Core Concepts
Large language models, when fine-tuned on extensive datasets, can achieve competitive performance in high-dimensional regression tasks for predicting electromagnetic spectra of metamaterials.
Abstract
This study investigates the potential of large language models (LLMs), such as ChatGPT, in predicting the electromagnetic spectra of metamaterials. The key findings are:
LLMs, when fine-tuned on large datasets (e.g., 40,000 samples), can outperform conventional machine learning approaches, including deep neural networks, in terms of Mean Absolute Relative Error (MARE) across all dataset sizes explored.
The performance of the fine-tuned LLM (FT-LLM) improves significantly as the dataset size increases, narrowing the gap with neural networks in terms of Mean Squared Error (MSE). This suggests that LLMs can effectively leverage extensive training data to capture complex patterns in the geometry-spectrum relationship.
The impact of temperature settings on the LLM's performance is related to the dataset size. In data-constrained scenarios, moderate randomness can improve the quality of the output, while in data-rich environments, lower temperature settings are more conducive to minimizing the MSE.
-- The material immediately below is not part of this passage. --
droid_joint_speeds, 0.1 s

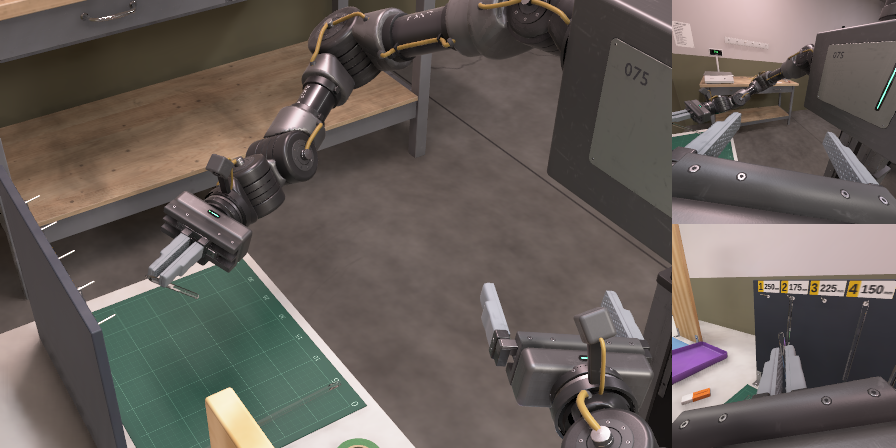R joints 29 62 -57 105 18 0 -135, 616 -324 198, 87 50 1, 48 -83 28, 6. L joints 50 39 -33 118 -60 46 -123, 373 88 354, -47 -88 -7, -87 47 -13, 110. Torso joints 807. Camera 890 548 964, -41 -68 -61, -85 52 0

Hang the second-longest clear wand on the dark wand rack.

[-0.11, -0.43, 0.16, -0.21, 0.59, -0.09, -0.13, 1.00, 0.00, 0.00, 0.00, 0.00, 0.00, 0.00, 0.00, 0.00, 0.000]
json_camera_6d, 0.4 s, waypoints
The prompt design, whether using a concise vector representation or a detailed textual description, does not significantly influence the predictive accuracy of the fine-tuned LLM.
While the FT-LLM demonstrates promising results in forward prediction, its performance in inverse design tasks remains limited. The model often generates physically implausible or invalid outputs when asked to design metamaterial geometries to achieve a desired spectrum.
Overall, this study highlights the potential of LLMs as powerful tools for scientific exploration, particularly in the domain of metamaterials research. The findings suggest that fine-tuning LLMs on large datasets can enable them to grasp the nuances of the physics underlying metamaterial systems, making them valuable for tasks such as forward prediction. However, further research is needed to address the challenges in leveraging LLMs for inverse design problems.
Stats
The all-dielectric metasurface is defined by a 14-dimensional vector: [height, periodicity, semi-major axis, semi-minor axis, and rotation angle for each of the four elliptical resonators].
Quotes
"Large language models (LLMs) like generative pre-trained transformers (GPTs) have recently emerged as a foundational model primarily designed to handle natural language processing tasks."
"By harnessing vast amounts of text data, these models learn to predict the next word in a sentence, thus acquiring an ability to construct coherent and contextually relevant text."